When you have time it would be helpful if you could put some information about yourself and the journey that brought you to the Community into your profile as it really does help the Community members to help you and get to know you....... and it helps you unpack some of the stuff you are carrying around.
Click on your username and that will take you to your homepage. Look for ‘Edit my Profile’ click on it and start to tell us as much or as little about yourself as you want then click on save before closing the page. You can see my story at Thehighlander..... but my one is rather long lol
All the best.
Good evening Highlander.
Thank you for your response. It really is helpful to hear other people's stories and their advice.
My one regret is that I didn't join earlier, some of my family think that now the nasty chemo is over radiotherapy will be a doddle and I will be back to my old self and working in no time at all. How wrong they are.....
Me again Highlander, I have updated my profile as suggested.

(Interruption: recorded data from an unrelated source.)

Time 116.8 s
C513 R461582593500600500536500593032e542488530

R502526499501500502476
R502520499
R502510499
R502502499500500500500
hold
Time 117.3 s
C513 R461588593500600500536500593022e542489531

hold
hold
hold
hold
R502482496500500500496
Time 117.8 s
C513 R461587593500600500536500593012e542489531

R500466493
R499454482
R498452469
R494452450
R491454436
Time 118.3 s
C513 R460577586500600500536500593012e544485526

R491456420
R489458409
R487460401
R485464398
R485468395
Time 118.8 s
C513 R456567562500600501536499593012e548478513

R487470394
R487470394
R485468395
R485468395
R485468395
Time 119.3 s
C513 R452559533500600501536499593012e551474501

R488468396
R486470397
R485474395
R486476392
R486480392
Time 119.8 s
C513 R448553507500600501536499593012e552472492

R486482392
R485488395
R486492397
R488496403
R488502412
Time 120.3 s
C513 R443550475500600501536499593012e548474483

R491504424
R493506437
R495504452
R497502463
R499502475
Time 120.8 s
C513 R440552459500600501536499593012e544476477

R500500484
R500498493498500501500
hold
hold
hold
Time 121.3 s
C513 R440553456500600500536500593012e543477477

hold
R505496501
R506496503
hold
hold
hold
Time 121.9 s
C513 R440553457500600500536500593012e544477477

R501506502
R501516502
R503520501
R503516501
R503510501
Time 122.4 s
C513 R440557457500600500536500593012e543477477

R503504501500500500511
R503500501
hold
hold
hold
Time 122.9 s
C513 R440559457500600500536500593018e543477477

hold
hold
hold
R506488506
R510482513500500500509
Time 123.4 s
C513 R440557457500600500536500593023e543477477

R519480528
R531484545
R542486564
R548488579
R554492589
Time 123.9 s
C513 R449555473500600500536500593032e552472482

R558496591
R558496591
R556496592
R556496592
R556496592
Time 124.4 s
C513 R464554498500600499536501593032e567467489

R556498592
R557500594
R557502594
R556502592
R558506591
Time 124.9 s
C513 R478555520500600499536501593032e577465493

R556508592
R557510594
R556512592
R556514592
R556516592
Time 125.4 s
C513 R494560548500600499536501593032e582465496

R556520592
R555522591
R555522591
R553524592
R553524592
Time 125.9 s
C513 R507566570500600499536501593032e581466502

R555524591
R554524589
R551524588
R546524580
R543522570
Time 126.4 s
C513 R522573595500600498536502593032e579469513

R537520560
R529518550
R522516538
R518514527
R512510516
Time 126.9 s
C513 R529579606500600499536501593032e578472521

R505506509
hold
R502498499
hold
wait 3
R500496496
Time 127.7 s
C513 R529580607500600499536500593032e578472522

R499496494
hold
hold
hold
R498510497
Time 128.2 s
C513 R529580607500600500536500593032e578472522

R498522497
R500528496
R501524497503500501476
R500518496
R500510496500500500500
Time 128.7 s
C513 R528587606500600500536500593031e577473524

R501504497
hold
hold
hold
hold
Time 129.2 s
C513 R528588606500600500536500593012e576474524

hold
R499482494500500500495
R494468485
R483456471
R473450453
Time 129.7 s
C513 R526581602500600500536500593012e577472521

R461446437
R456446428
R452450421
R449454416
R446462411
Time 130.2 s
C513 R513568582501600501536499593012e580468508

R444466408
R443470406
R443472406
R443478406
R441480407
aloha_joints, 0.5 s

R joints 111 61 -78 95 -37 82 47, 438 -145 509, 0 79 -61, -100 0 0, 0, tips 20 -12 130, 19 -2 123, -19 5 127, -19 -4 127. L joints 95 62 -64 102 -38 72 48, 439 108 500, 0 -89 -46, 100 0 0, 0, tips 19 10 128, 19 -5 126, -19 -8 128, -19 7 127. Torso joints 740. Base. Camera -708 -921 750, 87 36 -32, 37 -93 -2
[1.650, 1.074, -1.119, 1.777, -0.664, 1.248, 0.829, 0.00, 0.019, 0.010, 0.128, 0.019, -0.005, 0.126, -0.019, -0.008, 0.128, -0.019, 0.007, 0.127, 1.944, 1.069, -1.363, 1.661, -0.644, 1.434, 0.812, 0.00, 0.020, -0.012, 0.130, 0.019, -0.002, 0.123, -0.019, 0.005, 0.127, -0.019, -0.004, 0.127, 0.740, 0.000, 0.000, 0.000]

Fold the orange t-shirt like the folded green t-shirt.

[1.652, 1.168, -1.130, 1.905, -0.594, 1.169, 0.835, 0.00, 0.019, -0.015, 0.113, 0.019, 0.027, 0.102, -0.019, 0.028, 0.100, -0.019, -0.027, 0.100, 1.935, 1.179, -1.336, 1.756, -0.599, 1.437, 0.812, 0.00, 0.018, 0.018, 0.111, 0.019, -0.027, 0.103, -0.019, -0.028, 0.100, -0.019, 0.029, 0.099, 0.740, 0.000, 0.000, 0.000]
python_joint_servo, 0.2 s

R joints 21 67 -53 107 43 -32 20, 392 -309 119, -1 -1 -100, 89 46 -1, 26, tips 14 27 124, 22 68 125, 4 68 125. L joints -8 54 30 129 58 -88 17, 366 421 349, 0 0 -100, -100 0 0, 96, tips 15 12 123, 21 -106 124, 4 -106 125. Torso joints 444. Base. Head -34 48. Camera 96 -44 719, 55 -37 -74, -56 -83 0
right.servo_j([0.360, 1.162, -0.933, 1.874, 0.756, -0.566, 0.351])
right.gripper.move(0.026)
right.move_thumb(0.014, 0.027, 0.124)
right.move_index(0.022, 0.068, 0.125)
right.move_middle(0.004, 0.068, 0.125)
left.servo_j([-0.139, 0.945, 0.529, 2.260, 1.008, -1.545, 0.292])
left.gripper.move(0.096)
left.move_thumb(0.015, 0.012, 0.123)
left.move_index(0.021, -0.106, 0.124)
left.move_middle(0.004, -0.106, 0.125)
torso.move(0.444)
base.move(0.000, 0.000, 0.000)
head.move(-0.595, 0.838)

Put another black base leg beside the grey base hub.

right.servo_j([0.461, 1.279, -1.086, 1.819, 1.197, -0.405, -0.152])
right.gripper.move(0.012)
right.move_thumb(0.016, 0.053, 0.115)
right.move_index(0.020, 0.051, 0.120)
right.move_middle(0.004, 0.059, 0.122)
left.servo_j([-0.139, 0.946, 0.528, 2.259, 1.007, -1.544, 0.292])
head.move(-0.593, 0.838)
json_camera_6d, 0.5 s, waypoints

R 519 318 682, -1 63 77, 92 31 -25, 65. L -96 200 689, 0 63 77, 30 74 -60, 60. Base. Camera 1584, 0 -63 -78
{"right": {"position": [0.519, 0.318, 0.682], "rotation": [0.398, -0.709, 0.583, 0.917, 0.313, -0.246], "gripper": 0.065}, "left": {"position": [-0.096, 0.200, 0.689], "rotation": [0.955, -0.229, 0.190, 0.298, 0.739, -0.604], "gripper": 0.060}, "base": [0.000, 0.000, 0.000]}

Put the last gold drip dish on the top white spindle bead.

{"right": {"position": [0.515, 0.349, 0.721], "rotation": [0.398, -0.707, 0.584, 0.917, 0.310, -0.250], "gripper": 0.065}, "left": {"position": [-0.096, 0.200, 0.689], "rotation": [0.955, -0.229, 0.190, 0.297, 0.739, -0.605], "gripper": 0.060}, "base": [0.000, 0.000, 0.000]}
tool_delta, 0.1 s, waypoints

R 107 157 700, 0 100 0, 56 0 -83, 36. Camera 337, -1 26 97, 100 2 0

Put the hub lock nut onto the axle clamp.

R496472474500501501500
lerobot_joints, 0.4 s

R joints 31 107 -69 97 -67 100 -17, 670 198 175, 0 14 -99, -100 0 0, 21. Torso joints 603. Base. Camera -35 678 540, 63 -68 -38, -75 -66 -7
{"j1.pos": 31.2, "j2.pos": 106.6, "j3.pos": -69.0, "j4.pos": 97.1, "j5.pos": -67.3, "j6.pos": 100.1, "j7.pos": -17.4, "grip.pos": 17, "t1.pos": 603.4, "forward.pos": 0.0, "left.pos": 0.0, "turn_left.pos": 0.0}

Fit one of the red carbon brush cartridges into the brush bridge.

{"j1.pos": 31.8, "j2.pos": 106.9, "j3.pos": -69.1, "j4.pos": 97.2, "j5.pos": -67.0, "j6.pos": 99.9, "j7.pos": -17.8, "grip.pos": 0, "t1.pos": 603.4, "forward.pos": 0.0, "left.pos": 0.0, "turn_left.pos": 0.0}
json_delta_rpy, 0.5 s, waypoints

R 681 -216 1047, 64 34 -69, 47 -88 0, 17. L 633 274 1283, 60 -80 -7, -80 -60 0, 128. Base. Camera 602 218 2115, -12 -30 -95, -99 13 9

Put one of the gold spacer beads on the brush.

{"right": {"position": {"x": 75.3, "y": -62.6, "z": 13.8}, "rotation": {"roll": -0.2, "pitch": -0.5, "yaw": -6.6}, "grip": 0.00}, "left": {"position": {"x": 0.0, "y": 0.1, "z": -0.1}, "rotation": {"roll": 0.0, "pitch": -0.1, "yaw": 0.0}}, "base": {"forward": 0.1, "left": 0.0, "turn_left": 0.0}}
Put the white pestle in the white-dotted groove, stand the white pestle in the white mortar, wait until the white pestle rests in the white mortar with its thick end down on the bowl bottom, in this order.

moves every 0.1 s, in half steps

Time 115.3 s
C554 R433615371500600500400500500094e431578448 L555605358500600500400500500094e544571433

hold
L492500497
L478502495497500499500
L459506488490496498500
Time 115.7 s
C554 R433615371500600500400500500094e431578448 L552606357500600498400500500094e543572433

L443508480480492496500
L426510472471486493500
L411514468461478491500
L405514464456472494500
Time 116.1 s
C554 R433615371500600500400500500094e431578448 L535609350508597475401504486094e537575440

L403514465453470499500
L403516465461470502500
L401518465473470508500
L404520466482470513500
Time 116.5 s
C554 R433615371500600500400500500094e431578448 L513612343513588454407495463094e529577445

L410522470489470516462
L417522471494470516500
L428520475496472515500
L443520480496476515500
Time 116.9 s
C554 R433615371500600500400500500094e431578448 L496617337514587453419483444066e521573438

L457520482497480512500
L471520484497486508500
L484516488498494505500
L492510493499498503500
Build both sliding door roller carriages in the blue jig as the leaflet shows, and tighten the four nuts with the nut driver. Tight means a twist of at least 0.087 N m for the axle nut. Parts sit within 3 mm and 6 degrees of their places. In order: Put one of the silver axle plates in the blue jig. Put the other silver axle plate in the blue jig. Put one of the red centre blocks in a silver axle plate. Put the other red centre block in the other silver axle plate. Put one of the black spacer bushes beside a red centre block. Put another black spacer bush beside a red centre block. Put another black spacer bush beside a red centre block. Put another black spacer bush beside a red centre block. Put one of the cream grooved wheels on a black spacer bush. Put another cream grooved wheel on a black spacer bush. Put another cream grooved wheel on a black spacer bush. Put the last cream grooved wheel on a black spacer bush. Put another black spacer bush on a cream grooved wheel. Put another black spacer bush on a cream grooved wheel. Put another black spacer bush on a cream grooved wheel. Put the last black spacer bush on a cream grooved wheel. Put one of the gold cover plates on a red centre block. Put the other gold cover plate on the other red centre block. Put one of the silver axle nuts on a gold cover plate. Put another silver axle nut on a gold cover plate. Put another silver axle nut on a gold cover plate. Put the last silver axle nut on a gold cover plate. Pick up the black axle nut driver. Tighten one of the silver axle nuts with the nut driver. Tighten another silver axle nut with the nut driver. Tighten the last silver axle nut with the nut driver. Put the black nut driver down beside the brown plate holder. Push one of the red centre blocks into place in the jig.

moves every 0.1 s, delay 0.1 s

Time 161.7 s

Hi again, yes the Mac Community is a great place where you can talk with people who understand.
I actually had a total of 45 radiotherapy sessions over my treatment with a 5 zap, 10 zap and 30 zap sessions spread over two years.
I have to say that they were all ok and the only issues was some increasing fatigue and dry skin and even now three and a half years on from my final 30 zaps I still have some problems with one area that is in a rather unfortunate place
Always around to help out and listen.